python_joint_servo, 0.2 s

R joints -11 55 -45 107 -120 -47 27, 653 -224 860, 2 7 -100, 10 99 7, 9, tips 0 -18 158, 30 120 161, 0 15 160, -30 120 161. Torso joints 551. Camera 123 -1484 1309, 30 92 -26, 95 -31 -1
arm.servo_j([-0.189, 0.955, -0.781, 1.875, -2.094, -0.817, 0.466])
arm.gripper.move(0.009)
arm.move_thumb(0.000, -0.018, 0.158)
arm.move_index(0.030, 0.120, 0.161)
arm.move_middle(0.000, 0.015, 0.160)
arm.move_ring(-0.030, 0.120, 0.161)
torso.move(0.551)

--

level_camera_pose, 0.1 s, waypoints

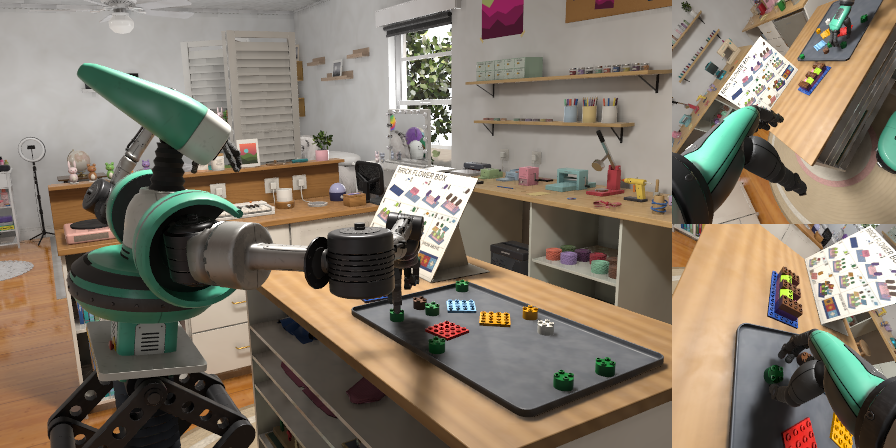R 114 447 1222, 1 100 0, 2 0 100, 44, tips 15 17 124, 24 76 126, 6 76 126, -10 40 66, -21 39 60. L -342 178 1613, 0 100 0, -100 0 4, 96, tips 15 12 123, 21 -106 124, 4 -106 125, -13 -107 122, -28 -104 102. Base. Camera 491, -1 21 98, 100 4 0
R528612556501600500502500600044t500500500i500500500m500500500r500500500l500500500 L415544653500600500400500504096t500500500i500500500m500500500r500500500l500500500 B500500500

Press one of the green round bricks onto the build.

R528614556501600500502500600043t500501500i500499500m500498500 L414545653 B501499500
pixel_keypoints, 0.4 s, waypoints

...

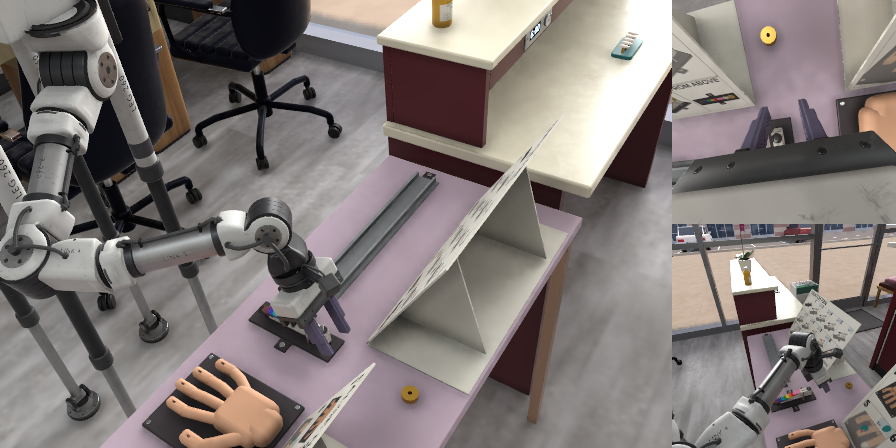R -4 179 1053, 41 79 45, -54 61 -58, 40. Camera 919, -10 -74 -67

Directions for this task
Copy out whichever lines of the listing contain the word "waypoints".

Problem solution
level_camera_pose, 0.1 s, waypoints
pixel_keypoints, 0.4 s, waypoints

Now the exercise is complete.